Parker Solar Probe Ushers in New Science on the Sun and Solar Wind

Scientists using data from NASA’s Parker Solar Probe released a new collection of research papers in a special issue of the journal Astronomy & Astrophysics on June 2, 2021.

The issue, titled Parker Solar Probe: Ushering a New Frontier in Space Exploration, includes 37 papers on discoveries made during mission’s first four orbits around the Sun. The new research builds upon initial results released in Nature in 2019 and a special supplement of The Astrophysical Journal in 2020.

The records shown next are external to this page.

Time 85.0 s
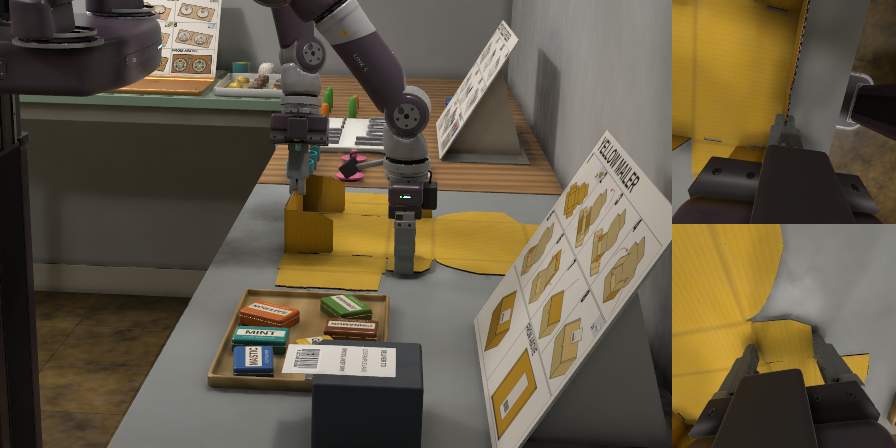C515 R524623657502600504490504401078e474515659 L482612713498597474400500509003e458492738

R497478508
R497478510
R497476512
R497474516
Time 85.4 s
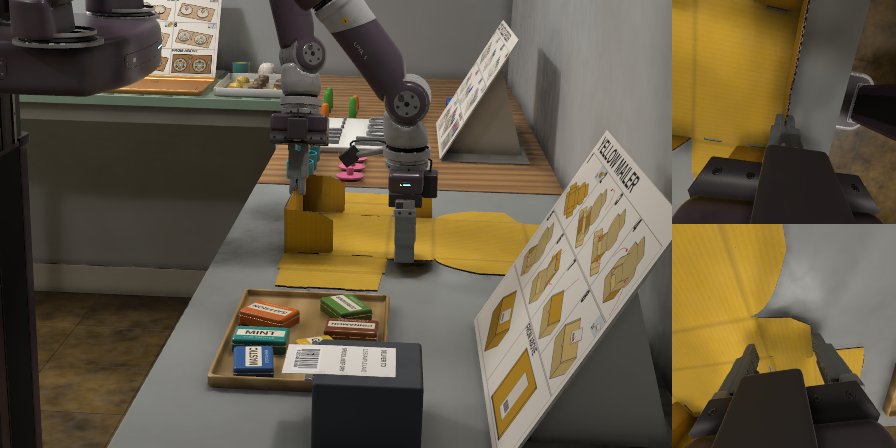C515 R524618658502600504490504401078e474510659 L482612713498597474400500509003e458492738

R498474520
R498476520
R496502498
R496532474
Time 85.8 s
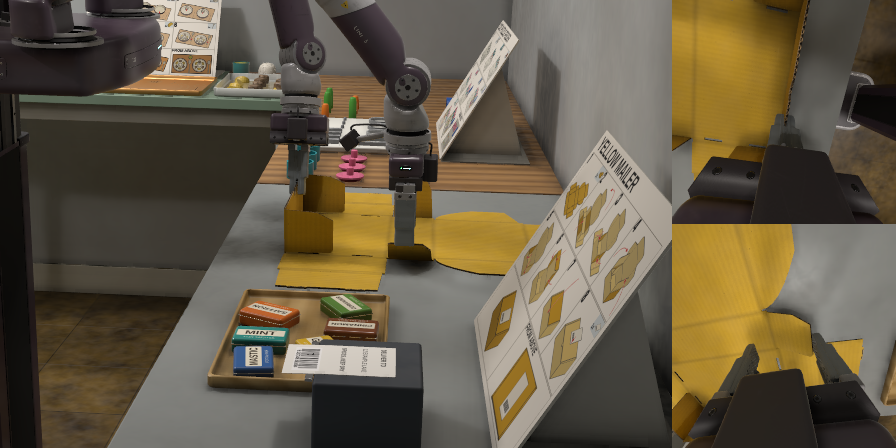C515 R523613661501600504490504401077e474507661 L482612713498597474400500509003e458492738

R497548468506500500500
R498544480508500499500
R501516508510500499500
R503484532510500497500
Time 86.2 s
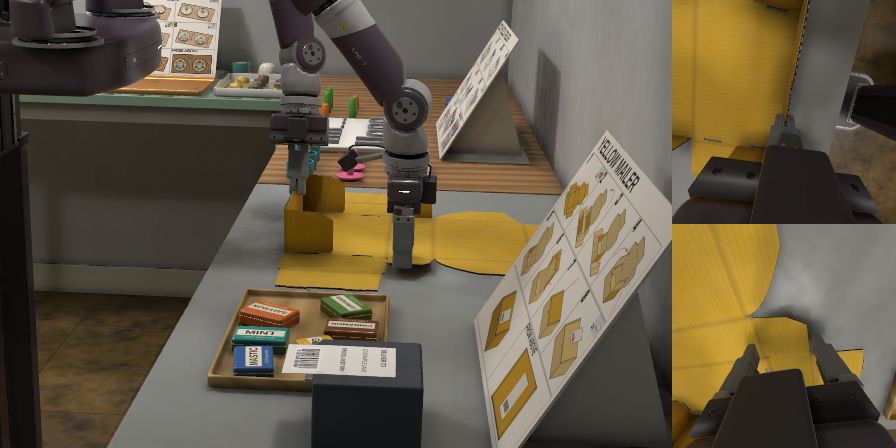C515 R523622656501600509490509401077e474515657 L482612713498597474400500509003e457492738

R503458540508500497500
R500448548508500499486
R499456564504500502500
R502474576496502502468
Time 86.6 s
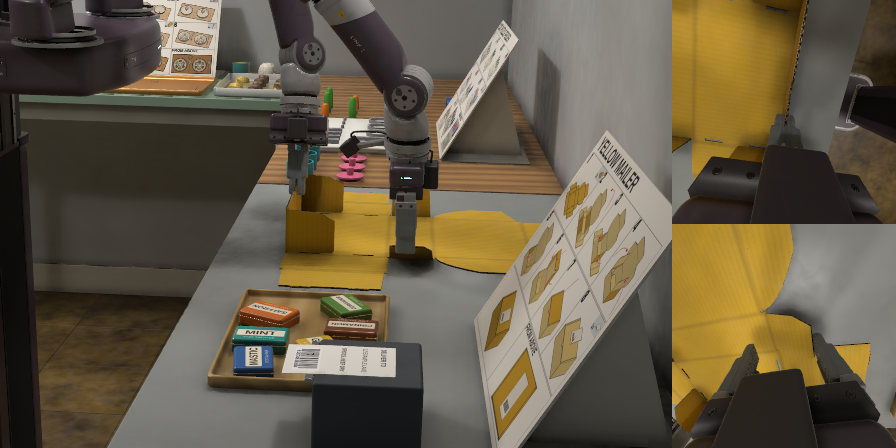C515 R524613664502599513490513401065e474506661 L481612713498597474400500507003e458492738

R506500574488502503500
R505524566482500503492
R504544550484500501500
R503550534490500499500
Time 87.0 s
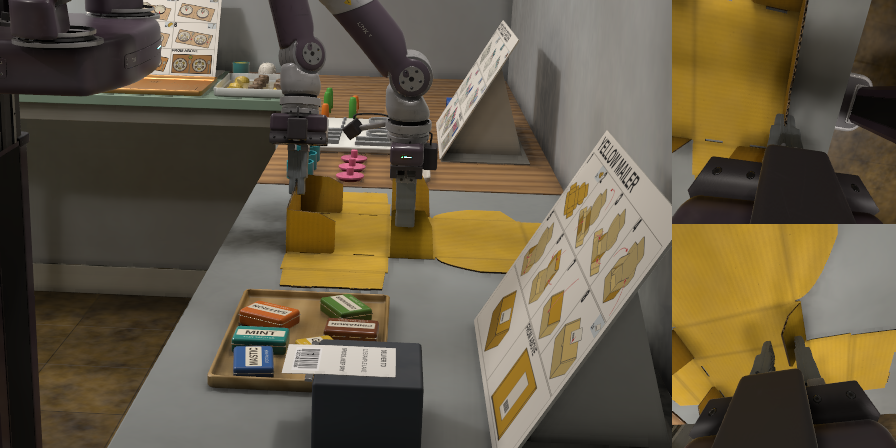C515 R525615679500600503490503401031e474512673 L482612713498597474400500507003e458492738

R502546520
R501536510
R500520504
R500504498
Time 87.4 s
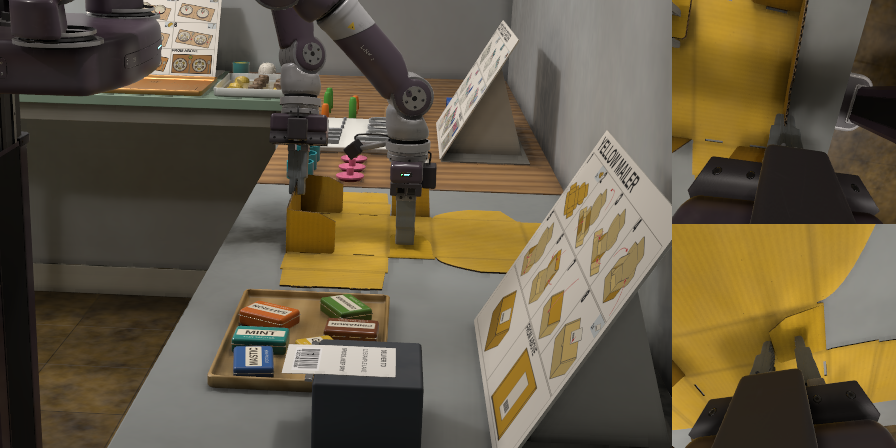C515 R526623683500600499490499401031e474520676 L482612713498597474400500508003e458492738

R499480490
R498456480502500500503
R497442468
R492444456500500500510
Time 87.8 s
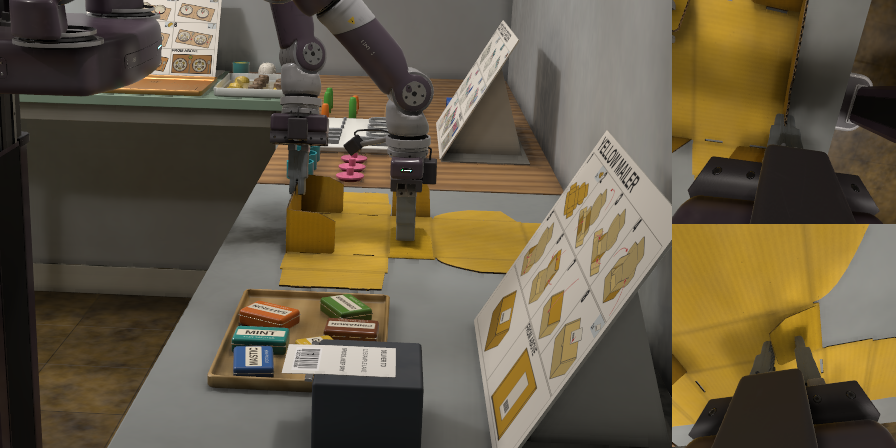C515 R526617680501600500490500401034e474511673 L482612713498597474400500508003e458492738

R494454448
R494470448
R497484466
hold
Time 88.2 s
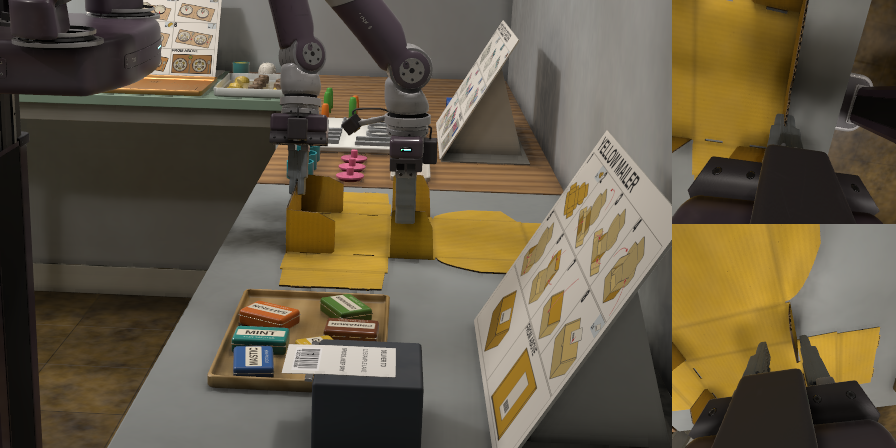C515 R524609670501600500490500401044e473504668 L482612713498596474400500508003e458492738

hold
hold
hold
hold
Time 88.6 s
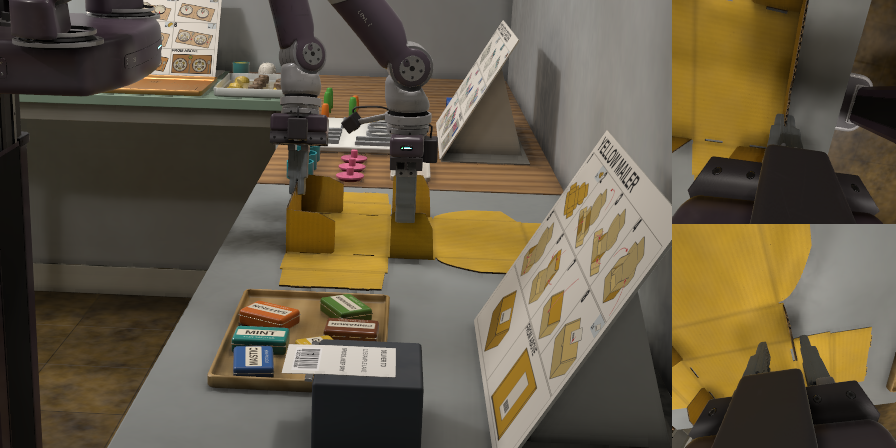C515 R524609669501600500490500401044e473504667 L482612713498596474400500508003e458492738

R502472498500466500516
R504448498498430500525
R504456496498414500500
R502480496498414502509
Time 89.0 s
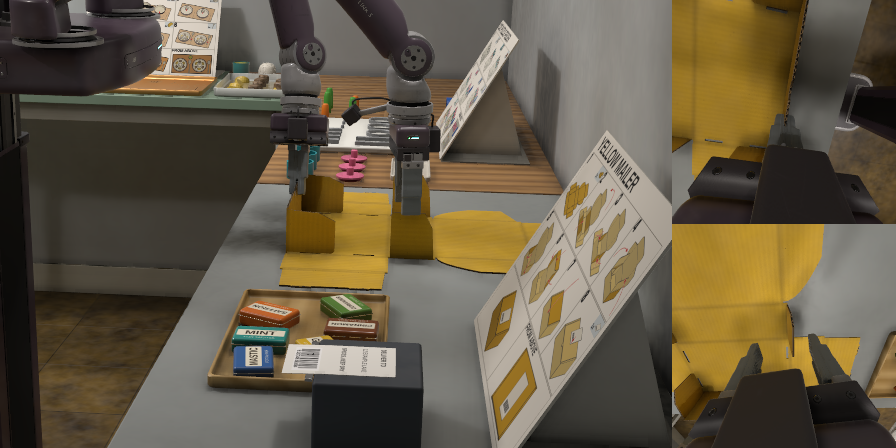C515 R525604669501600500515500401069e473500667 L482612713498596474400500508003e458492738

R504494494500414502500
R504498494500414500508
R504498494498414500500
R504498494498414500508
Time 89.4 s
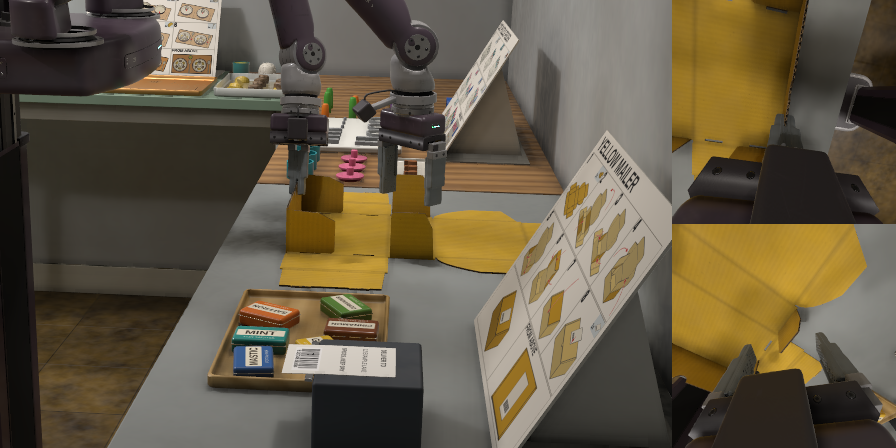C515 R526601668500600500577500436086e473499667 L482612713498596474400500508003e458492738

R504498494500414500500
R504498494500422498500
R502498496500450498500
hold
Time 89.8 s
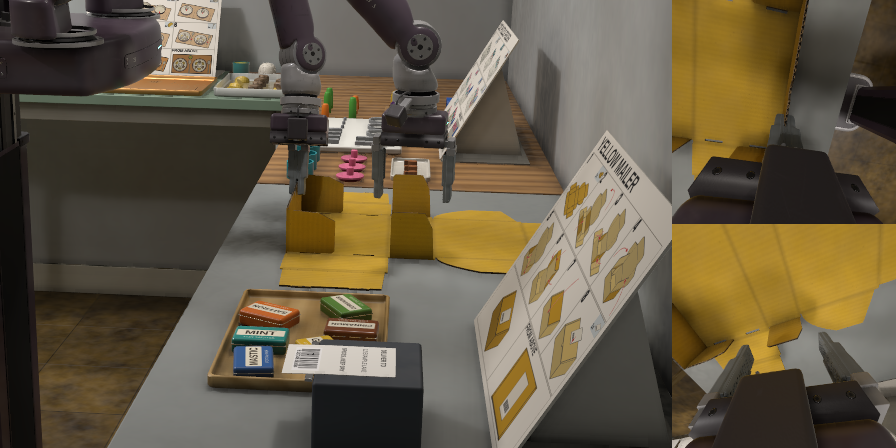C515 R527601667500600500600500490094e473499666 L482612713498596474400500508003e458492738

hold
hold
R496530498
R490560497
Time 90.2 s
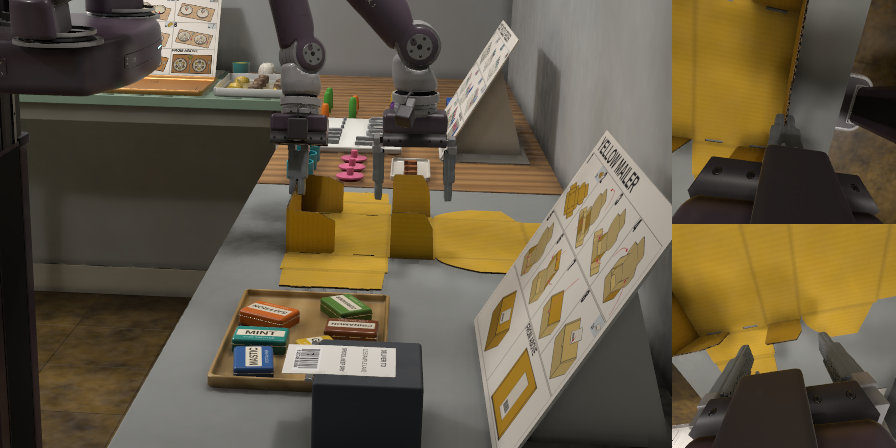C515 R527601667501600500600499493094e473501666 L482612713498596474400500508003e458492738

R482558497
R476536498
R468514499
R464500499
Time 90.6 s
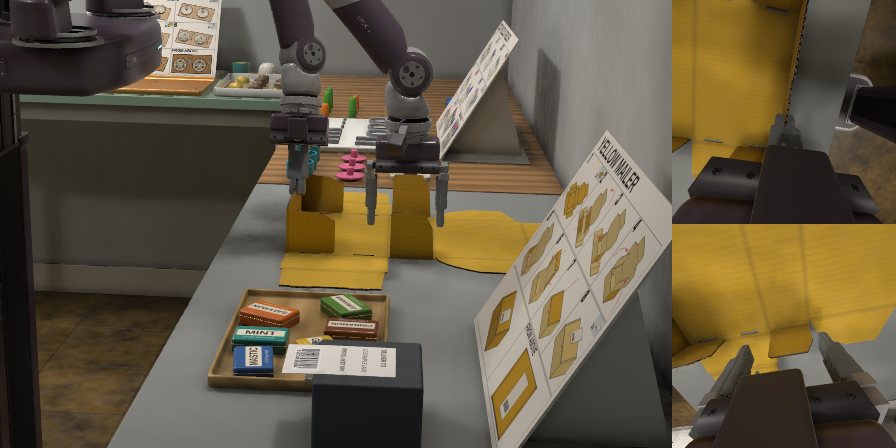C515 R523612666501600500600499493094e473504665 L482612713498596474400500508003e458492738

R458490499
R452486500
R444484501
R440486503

The latest articles include data analysis, theory, and modeling. Among the major topics covered are magnetic switchbacks first discovered by Parker Solar Probe, the role of waves in heating solar plasma, solar angular momentum, the near-Sun dust environment, and the diversity of small energetic-particle events. Highlights include:

      • The enigma of magnetic switchbacks in the “young” solar wind. The switchbacks are more prominent, and play a larger role in the structure of the solar wind, closer to the Sun. Their origin, evolution and contribution to the heating and acceleration of the solar wind plasma is highly debated. Several papers in this issue discuss different aspects of this mysterious feature.
      • Clear evidence of the dust-free zone around the Sun, supporting the initial hints of such a zone published in the 2019 Nature papers.
      • Diverse kinetic and magnetohydrodynamic aspects of plasma — such as wave-particle interactions, magnetic field reconnection, and turbulence — pertinent to the heating and acceleration of the solar wind.
      • New results about large-scale solar wind structures, such as coronal mass ejections and stream interaction regions, and the often-associated solar energetic particles.
A burst of material from the Sun approaches the Parker Solar Probe spacecraft
Among the major topics covered in the Astronomy & Astrophysics papers are magnetic switchbacks first discovered by Parker Solar Probe, the role of waves in heating solar plasma, solar angular momentum, the near-Sun dust environment, and the diversity of small energetic-particle events. Credit: NASA/Johns Hopkins APL/Ben Smith

Designed, built, and operated by the Johns Hopkins Applied Physics Laboratory, or APL, in Laurel, Maryland, Parker Solar Probe recently completed its eighth solar encounter, breaking its own records for speed and proximity to the Sun. It will reach its top speed and closest point to our star — coming within 4 million miles of its surface, moving some 430,000 miles per hour — by December 2024. The Parker Solar Probe project is managed by the Heliophysics Division of NASA’s Science Mission Directorate in Washington, D.C.

“All of the results we’ve reported so far, since Parker Solar Probe began its mission in August 2018, depict conditions of a ‘quiet’ Sun during the solar minimum, or its least active period,” said Nour Raouafi, the Parker Solar Probe project scientist from APL. “Many more discoveries await us as the Sun becomes more active and as the spacecraft reaches deeper into the Sun’s corona.”